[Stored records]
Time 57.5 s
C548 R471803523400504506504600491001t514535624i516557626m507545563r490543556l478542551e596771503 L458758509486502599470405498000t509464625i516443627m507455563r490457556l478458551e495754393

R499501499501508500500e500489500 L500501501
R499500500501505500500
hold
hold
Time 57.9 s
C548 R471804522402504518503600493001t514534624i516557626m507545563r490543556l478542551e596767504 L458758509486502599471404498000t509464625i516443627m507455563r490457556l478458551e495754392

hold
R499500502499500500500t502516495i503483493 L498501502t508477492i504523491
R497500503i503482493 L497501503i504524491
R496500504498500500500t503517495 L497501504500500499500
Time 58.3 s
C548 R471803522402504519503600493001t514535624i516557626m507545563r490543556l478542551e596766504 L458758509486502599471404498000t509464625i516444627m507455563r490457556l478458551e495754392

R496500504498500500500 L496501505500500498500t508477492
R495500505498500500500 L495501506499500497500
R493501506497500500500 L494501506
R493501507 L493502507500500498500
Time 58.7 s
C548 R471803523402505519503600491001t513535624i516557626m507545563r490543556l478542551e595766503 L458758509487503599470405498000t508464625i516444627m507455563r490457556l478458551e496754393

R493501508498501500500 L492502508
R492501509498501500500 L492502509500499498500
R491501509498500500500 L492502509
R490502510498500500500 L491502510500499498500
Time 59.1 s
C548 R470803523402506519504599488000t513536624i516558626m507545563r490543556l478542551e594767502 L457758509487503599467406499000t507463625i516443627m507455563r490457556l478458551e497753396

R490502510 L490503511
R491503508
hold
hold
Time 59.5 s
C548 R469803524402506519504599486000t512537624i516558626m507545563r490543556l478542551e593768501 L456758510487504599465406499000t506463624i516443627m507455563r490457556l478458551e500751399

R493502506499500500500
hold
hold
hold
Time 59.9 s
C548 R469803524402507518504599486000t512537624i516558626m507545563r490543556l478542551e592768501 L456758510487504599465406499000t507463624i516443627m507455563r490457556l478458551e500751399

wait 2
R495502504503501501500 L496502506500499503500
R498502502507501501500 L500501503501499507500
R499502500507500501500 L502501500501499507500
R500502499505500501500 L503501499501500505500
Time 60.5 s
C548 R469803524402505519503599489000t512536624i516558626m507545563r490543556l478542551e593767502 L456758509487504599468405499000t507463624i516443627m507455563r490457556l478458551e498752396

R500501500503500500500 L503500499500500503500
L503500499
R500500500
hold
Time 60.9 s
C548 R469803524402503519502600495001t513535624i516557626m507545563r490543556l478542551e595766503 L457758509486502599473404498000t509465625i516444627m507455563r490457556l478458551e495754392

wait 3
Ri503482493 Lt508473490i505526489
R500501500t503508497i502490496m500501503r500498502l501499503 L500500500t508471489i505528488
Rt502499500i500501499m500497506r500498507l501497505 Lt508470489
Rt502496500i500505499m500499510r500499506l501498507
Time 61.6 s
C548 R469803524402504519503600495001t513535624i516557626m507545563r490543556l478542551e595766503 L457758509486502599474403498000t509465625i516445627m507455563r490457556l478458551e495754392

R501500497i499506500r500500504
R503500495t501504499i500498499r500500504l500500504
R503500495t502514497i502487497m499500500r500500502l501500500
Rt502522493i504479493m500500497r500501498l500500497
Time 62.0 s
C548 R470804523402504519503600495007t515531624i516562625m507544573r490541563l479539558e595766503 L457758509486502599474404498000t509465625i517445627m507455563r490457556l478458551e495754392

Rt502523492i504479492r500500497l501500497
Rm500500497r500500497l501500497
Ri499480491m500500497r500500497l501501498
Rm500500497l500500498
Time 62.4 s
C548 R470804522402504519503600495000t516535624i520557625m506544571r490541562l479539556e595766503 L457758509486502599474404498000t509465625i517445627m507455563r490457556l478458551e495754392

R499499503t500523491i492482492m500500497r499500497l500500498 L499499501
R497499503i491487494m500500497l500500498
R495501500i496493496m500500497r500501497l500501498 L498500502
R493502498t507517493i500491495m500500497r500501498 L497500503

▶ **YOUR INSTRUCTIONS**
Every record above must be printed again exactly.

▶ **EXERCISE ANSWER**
Time 57.5 s
C548 R471803523400504506504600491001t514535624i516557626m507545563r490543556l478542551e596771503 L458758509486502599470405498000t509464625i516443627m507455563r490457556l478458551e495754393

R499501499501508500500e500489500 L500501501
R499500500501505500500
hold
hold
Time 57.9 s
C548 R471804522402504518503600493001t514534624i516557626m507545563r490543556l478542551e596767504 L458758509486502599471404498000t509464625i516443627m507455563r490457556l478458551e495754392

hold
R499500502499500500500t502516495i503483493 L498501502t508477492i504523491
R497500503i503482493 L497501503i504524491
R496500504498500500500t503517495 L497501504500500499500
Time 58.3 s
C548 R471803522402504519503600493001t514535624i516557626m507545563r490543556l478542551e596766504 L458758509486502599471404498000t509464625i516444627m507455563r490457556l478458551e495754392

R496500504498500500500 L496501505500500498500t508477492
R495500505498500500500 L495501506499500497500
R493501506497500500500 L494501506
R493501507 L493502507500500498500
Time 58.7 s
C548 R471803523402505519503600491001t513535624i516557626m507545563r490543556l478542551e595766503 L458758509487503599470405498000t508464625i516444627m507455563r490457556l478458551e496754393

R493501508498501500500 L492502508
R492501509498501500500 L492502509500499498500
R491501509498500500500 L492502509
R490502510498500500500 L491502510500499498500
Time 59.1 s
C548 R470803523402506519504599488000t513536624i516558626m507545563r490543556l478542551e594767502 L457758509487503599467406499000t507463625i516443627m507455563r490457556l478458551e497753396

R490502510 L490503511
R491503508
hold
hold
Time 59.5 s
C548 R469803524402506519504599486000t512537624i516558626m507545563r490543556l478542551e593768501 L456758510487504599465406499000t506463624i516443627m507455563r490457556l478458551e500751399

R493502506499500500500
hold
hold
hold
Time 59.9 s
C548 R469803524402507518504599486000t512537624i516558626m507545563r490543556l478542551e592768501 L456758510487504599465406499000t507463624i516443627m507455563r490457556l478458551e500751399

wait 2
R495502504503501501500 L496502506500499503500
R498502502507501501500 L500501503501499507500
R499502500507500501500 L502501500501499507500
R500502499505500501500 L503501499501500505500
Time 60.5 s
C548 R469803524402505519503599489000t512536624i516558626m507545563r490543556l478542551e593767502 L456758509487504599468405499000t507463624i516443627m507455563r490457556l478458551e498752396

R500501500503500500500 L503500499500500503500
L503500499
R500500500
hold
Time 60.9 s
C548 R469803524402503519502600495001t513535624i516557626m507545563r490543556l478542551e595766503 L457758509486502599473404498000t509465625i516444627m507455563r490457556l478458551e495754392

wait 3
Ri503482493 Lt508473490i505526489
R500501500t503508497i502490496m500501503r500498502l501499503 L500500500t508471489i505528488
Rt502499500i500501499m500497506r500498507l501497505 Lt508470489
Rt502496500i500505499m500499510r500499506l501498507
Time 61.6 s
C548 R469803524402504519503600495001t513535624i516557626m507545563r490543556l478542551e595766503 L457758509486502599474403498000t509465625i516445627m507455563r490457556l478458551e495754392

R501500497i499506500r500500504
R503500495t501504499i500498499r500500504l500500504
R503500495t502514497i502487497m499500500r500500502l501500500
Rt502522493i504479493m500500497r500501498l500500497
Time 62.0 s
C548 R470804523402504519503600495007t515531624i516562625m507544573r490541563l479539558e595766503 L457758509486502599474404498000t509465625i517445627m507455563r490457556l478458551e495754392

Rt502523492i504479492r500500497l501500497
Rm500500497r500500497l501500497
Ri499480491m500500497r500500497l501501498
Rm500500497l500500498
Time 62.4 s
C548 R470804522402504519503600495000t516535624i520557625m506544571r490541562l479539556e595766503 L457758509486502599474404498000t509465625i517445627m507455563r490457556l478458551e495754392

R499499503t500523491i492482492m500500497r499500497l500500498 L499499501
R497499503i491487494m500500497l500500498
R495501500i496493496m500500497r500501497l500501498 L498500502
R493502498t507517493i500491495m500500497r500501498 L497500503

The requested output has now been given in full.